According to the press release, the language of the executive order would subject the Upshur County Sheriff’s Office to liability for even speaking to a person about the order because that could be construed as detention.
“Furthermore, holding someone for the purpose of issuing a citation related to a fine, would be, under current law, a legal detention,” the press release stated.
The press release went on to say that the sheriff’s office must consider the intent of the Texas Constitution in regard to “how the laws of the land are passed and enforced in this state.”
“Traditionally, law enforcement only enforces laws and statutes that are the product of the legislative process or the product of regulatory authorities authorized by the legislature,” the press release stated. “The further removed we become from this, the more liability and responsibility we incur as an agency. "
The Upshur County Sheriff’s Office will not be requiring its deputies to wear face masks for two reasons, the press release stated.
One, the wearing of objects near the face and neck could provide a suspect with ways to hurt a law enforcement officer, and the sheriff said his office will not put deputies at an unnecessary disadvantage during physical confrontations. The press release stated that UCSO deputies aren’t required to wear ties for the same reason.

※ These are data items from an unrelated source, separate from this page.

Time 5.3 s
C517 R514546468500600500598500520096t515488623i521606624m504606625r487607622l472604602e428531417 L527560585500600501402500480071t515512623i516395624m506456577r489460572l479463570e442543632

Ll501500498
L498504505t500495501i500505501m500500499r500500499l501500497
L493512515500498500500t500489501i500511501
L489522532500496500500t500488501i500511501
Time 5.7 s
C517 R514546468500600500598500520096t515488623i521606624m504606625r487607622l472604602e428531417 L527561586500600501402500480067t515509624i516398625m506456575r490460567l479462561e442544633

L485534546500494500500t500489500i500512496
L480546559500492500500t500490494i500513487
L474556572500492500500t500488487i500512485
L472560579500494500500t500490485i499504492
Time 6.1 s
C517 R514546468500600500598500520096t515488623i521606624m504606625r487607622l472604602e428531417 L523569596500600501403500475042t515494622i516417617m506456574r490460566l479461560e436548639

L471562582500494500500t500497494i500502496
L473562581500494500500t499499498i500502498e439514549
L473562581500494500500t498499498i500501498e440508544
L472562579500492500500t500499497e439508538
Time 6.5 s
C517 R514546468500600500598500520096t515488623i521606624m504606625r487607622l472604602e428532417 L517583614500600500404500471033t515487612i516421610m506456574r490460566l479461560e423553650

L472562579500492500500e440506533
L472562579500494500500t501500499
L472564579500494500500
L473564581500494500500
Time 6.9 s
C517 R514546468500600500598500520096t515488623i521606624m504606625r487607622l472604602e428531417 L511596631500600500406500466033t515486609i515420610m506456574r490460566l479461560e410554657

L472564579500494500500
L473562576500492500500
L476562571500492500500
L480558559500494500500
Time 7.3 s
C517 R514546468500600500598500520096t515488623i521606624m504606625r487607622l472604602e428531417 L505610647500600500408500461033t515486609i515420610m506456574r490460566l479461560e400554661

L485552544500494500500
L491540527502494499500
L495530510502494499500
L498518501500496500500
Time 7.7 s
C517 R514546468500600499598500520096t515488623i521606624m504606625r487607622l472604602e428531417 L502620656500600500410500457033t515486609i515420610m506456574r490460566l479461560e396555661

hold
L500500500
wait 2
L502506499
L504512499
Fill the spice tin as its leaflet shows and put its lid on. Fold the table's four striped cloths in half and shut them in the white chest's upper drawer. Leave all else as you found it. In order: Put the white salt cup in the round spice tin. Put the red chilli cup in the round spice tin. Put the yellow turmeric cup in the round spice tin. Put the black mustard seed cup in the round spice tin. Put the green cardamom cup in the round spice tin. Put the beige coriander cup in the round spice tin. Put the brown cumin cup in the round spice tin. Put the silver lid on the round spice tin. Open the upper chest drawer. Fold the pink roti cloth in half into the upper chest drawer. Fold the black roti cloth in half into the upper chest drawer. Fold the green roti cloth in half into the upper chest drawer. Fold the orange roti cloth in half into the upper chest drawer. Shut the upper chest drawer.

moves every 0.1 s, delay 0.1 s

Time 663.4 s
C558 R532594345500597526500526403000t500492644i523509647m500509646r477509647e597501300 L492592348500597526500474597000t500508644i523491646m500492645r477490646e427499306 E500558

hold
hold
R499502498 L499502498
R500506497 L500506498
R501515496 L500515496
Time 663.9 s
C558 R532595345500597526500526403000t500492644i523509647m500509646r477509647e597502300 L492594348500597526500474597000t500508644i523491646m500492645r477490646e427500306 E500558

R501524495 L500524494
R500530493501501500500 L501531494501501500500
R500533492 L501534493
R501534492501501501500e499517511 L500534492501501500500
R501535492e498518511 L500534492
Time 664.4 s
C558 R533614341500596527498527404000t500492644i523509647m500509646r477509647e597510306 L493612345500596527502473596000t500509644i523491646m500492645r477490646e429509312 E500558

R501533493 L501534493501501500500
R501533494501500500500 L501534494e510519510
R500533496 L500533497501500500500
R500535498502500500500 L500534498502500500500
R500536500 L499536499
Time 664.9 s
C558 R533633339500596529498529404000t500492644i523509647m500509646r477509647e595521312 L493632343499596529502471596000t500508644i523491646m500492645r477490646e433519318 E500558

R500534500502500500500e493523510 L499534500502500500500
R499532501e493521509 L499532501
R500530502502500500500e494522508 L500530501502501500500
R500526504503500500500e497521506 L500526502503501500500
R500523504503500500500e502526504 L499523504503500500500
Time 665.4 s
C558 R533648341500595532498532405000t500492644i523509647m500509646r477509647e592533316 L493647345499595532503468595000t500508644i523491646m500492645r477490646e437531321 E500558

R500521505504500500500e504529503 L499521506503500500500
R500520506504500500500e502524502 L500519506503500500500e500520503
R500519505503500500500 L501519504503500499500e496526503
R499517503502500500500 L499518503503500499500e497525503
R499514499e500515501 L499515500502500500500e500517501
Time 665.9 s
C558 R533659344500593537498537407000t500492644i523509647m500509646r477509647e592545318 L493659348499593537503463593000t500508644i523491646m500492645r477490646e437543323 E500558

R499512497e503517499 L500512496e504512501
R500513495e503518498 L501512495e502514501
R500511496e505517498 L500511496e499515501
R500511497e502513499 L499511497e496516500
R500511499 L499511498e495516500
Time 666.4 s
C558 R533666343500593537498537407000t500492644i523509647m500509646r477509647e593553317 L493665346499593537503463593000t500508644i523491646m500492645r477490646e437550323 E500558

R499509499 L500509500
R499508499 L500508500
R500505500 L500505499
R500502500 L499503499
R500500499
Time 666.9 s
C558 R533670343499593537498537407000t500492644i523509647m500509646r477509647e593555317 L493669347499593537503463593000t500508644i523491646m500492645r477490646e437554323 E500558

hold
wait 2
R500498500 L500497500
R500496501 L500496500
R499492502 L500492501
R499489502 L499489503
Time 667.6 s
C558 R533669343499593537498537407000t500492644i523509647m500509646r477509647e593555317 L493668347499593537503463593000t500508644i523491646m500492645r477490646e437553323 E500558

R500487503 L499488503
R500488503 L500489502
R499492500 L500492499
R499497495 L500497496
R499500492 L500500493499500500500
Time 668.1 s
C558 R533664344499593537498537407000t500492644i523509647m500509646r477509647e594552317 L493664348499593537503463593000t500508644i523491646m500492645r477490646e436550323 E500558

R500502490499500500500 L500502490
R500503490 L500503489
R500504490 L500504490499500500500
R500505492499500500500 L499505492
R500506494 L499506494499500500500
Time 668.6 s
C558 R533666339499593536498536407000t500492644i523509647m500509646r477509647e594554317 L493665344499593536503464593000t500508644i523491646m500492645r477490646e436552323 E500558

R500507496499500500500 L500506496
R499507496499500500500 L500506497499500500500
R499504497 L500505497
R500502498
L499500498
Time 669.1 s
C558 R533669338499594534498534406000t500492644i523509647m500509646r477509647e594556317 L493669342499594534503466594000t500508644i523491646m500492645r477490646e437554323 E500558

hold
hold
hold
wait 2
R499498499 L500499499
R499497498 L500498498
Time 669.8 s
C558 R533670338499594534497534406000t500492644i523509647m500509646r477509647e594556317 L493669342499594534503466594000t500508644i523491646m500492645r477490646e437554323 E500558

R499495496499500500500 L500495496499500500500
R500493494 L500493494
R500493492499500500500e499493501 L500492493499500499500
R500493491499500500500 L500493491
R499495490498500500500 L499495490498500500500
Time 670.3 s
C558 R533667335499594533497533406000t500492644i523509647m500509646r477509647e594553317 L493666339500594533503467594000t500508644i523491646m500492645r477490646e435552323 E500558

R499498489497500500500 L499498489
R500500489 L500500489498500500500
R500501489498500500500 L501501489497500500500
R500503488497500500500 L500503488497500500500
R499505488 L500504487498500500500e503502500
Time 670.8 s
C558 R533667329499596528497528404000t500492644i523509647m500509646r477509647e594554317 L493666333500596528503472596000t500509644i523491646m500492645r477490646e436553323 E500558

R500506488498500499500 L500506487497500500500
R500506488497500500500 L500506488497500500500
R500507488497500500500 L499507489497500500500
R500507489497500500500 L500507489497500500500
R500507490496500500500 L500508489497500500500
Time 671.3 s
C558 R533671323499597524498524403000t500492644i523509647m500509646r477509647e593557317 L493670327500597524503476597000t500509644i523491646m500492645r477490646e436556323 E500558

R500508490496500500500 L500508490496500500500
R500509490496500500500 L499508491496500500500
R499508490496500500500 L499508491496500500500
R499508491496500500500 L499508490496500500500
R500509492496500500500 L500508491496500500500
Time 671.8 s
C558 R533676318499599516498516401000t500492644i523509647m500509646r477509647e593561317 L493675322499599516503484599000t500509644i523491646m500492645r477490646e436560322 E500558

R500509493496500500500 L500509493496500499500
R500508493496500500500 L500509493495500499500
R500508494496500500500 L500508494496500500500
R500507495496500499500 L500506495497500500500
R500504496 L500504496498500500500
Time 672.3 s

The second reason listed stated, “In light of recent allegations in the nation of misconduct on the part of police, the sheriff will not restrict the deputy’s ability to clearly communicate intentions when in contact with citizens. "
However, the press release also stated that deputies will not be prohibited from wearing face masks if they choose to do so.
“The Sheriff’s Office does not make this statement as any disrespect to Governor Abbott, and we encourage all citizens to take reasonable precautions in their own life to mitigate possible exposure to the coronavirus,” the press release stated.
Gladewater police posted the following statement on their Facebook page:
Gladewater Police Department would like to address questions on the enforcement of the Governor's executive order for wearing a mask.
If a business refuses you service for not wearing a mask they have the right to do so.
If enforcement becomes necessary we will prefer to educate and request voluntary compliance. If there is an individual that refuses to voluntarily comply, verbal warnings and or written warnings will follow. As a very last resort a citation can be written at the discretion of our officers.
We are all in this together and we can safely get through it if we work together.